More specifically, the annotation author creates an annotation for the report page by instantiating the report element, which includes both elements that contribute to the query construction and elements that contribute to the XSL script construction. Its structure is shown in detail in Figure 11 and part of the annotation referring to the report page in Figure 2 is shown in Figure 12. The main_result_unit element specifies the element we use to navigate into the results on the report page. In our example, the product element of the XML Schema in Figure 4 is the one we use to navigate into the results on the report page in Figure 2. The binding_path[M22]  subelement is an absolute path of the form e1/…/eN (e is an element name) and uniquely identifies an element name eN in the XML Schema.

Figure 11 - Report Specification

Another property of the main result unit element is that all the data elements that will be presented on the report page must be its subelements, because[M23]  the constructed query follows the structure of the XML Schema under the main result unit element and includes only the subelements specified in the annotation. These subelements are specified from the result elements in Figure 11, and specifically from their binding_path subelement, which is a path relative to the main result unit. In Figure 12, the example annotation specifies that elements such as manufacturer and base_part_number will be presented on the report page as Figure 2 shows. All these elements are subelements of product element. The summarize element also contributes to the query construction by specifying if the possible distinct values of a data element should be extracted, and if so in what order should they be presented on the report page (order attribute). The effect of this annotation can be seen in Figure 2 for the output_type element.

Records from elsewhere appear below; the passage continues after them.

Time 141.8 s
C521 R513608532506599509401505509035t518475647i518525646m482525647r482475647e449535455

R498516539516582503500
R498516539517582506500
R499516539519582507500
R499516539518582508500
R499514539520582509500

The other subelements of the result element are used to generate the XSL script that will render the query results. The label element and the unit element, which has the same structure with the one in the query controls’ specification, are used in the header of the values of the corresponding data element. In Figure 12 the unit for the min element of supply_voltage is “V” (Volts) and the precision used to present its numeric value is 0 (no decimal digits), as shown in Figure 2.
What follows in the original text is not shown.